AliGrylls · 01/07/2009 11:07

I think this is what is known as inverse snobbery.

coolma · 01/07/2009 13:28

Gosh I must be a in bred, ill mannered yobbo as my mother comes from March, right in the middle of the fens...that would count for the six toes on each foot then

GrendelsMum · 01/07/2009 16:37

It's somewhere north of Cambridge, isn't it?

But more seriously, there is a lot of deprivation in East Anglia, and I do feel sorry for some of the young people growing up there - Cambridge offers a constant stream of clever, apparently posh and rich people going off to high paid jobs, while a lot of young people from the region don't have the educational skills to take on any kind of decent employment. There are jobs for biotech engineers, and jobs for strawberry pickers, and very little in between. Meanwhile, the biotech engineers and strawberry pickers are pushing house prices up.

Not that that in any way excuses bad behaviour, but I think it probably does explain it to some extent.

knockedgymnast · 01/07/2009 22:29

and to think I wanted to move BACK to Cambridge. Perhaps that says more about me than the place itself

FairLadyRantALot · 01/07/2009 22:36

Do you live in Royston Vasey (sp?)....
oh dear....definitely don't shop there again....

FairLadyRantALot · 01/07/2009 22:41

hehe...now that I read Cambridgeshire...it is not really Royston (not the Vasey kind, is it ....although that counts as Hertfordshire, iirc...

onebatmother · 01/07/2009 22:42

Fens is def odd. It's that low, low, wide, wide sky that seems to flatten the landscape - it's anxiety-inducing. That, and the fact that for a long time there was only one road out, which encouraged a diminishing gene pool (always check for more fingers than strictly necessary).

MamaHobgoblin · 01/07/2009 22:55

I was thinking somewhere in East Anglia when I started reading your post, so I wasn't too far off! Rural deprivation and a large international population (migrant farmworkers).

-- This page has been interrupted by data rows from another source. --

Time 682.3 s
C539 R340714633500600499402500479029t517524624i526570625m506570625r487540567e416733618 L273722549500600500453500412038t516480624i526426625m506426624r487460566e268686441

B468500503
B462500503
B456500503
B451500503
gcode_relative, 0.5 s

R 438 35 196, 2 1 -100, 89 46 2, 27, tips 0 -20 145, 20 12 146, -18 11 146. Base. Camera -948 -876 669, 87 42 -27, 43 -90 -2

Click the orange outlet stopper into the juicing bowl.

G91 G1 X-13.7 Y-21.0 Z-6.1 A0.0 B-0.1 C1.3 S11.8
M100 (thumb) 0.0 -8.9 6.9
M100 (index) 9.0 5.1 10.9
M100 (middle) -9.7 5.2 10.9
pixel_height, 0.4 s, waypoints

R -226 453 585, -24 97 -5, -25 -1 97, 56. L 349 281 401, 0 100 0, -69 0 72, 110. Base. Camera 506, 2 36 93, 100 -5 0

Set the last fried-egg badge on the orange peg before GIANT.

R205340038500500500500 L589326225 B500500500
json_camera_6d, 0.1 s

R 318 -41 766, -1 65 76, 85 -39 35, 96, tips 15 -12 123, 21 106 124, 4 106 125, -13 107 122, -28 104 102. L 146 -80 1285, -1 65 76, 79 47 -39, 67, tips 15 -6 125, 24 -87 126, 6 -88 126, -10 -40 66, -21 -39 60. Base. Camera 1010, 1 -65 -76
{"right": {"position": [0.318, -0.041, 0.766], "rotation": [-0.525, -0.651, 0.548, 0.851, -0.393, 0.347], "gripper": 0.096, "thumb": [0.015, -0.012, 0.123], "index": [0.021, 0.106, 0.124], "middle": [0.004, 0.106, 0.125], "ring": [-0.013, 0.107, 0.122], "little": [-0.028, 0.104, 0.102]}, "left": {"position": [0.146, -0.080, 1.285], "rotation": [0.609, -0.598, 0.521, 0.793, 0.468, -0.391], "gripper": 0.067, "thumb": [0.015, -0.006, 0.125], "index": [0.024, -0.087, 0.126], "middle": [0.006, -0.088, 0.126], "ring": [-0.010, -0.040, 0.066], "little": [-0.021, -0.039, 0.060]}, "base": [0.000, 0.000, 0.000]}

Don't mess with the Fens. I find the fenlands a scary, scary place. Disorienting, and you lose your bearings because there aren't any hills to navigate by, so you'd think the roads would run more or less straight from village to village, but they constantly make 90 degree turns because of all the ditches and dykes.

I think it's deliberate!

(no offence intended. I still find it a scary place, though.)